Siamo nel 1996 quando Wes Craven alla regia e Kevin Williamson come sceneggiatore, decidono di dar vita al personaggio di “Ghostface”, un serial killer con una maschera associabile vagamente a “L’urlo” di Munch, che semina panico uccidendo giovani ragazzi nella piccola e tranquilla Woodsboro (città immaginaria della California). Il film si apre con la scena (diventata vero e proprio cult) che mostra gli omicidi della diciassettenne Casey Becker e del suo fidanzato, i cui corpi finiscono orribilmente mutilati dopo un’inquietante conversazione telefonica che l’assassino aveva utilizzato per preannunciare il suo diabolico massacro. Proprio nello stesso modo l’omicida comincia a molestare la sera seguente Sidney Prescott, una compagna di scuola di Casey, mentre intorno a lei altri amici e conoscenti vengono ritrovati uccisi sempre dalla stessa cruenta mano. La forza di Scream, quella che colpisce lo spettatore, non sta tanto in quello che dice, quanto nella modalità in cui lo fa. Scream è un vero film dell’orrore, con sangue (tanto sangue), colpi di scena continui che fanno sussultare lo spettatore e assassini imprendibili. Fino a qui nulla di nuovo, il genere a cui Scream appartiene e che ha contribuito a rilanciare, esiste da sempre, ed è anzi uno dei filoni più redditizi dell’horror: stiamo parlando dello “slasher movie”, che potremmo anche chiamare “killer con la maschera fa strage di ragazze innocenti”. Le sue influenze sono molto evidenti e anzi, sceneggiatore e regista ci tengono che tutti le colgano piazzando svariati richiami impliciti ed espliciti nel corso di tutta la durata del film. Allora qual è la vera componente innovatrice di questa produzione? Semplicemente la presenza ricorrente e ben bilanciata di una pungente ironia.

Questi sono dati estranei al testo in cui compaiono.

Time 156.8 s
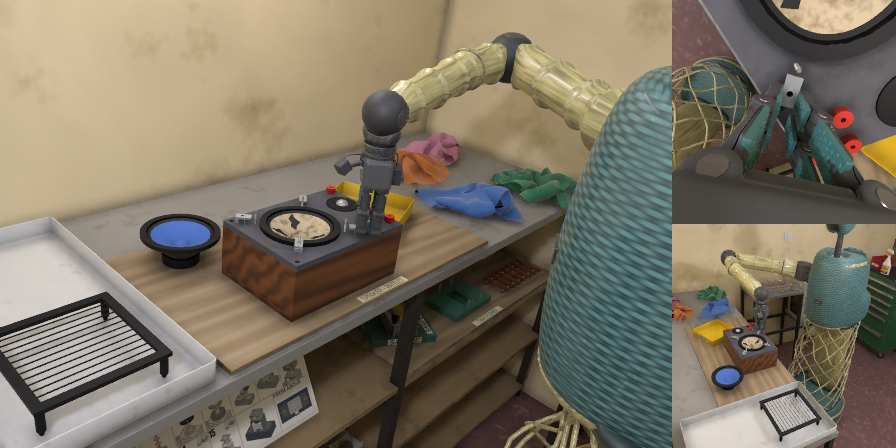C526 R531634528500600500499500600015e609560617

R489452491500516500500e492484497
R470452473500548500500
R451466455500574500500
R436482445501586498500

“Cos’è uno scherzo?” -” Più che altro un gioco…” risponde il killer alla domanda della giovane ragazza nella sequenza d’apertura. Queste sembrerebbero proprio essere le intenzioni dichiarate del regista riguardo alla sua scelta di narrazione. Tutto viene rappresentato come se fosse un gioco e la sensazione è che quel buon vecchio sadico di Craven si sia divertito come un bambino durante la notte di Halloween nel girare la pellicola. Gli spunti ironici si presentano infatti svariate volte e in contesti diversi perché certamente c’è la volontà da parte degli autori di far divertire il pubblico. Lo prova la frizzante sceneggiatura di Kevin Williamson, il quale forse, aveva in mente un divertissement senza pretese. Ma Scream è anche e soprattutto caratterizzato da una profonda criticità nei confronti di tutti quei film horror degli anni ’70 – ’80 che con i loro superflui sequel, scontati e banali, hanno finito con l’affondare il genere di cui si ergevano come rappresentanti. Le svariate citazioni tratte proprio da questi ultimi, disseminate dall’inizio alla fine, servono non di certo ad un ulteriore rivisitazione degli abusati canovacci del filone, quanto ad una sprezzante reinterpretazione in chiave ironica che diverte il cinefilo più esperto e incuriosisce il neofita.

La bellezza di Scream risiede proprio in questa sua doppia identità che mostra con fierezza: fa paura perché ci tiene a rivendicare la sua natura, ma spesso fa anche sorridere giocando a non prendersi sul serio, così come il suo regista, il quale da una parte destruttura e ridicolizza l’horror, dall’altra, con lo stesso identico vigore, gli dichiara amore eterno.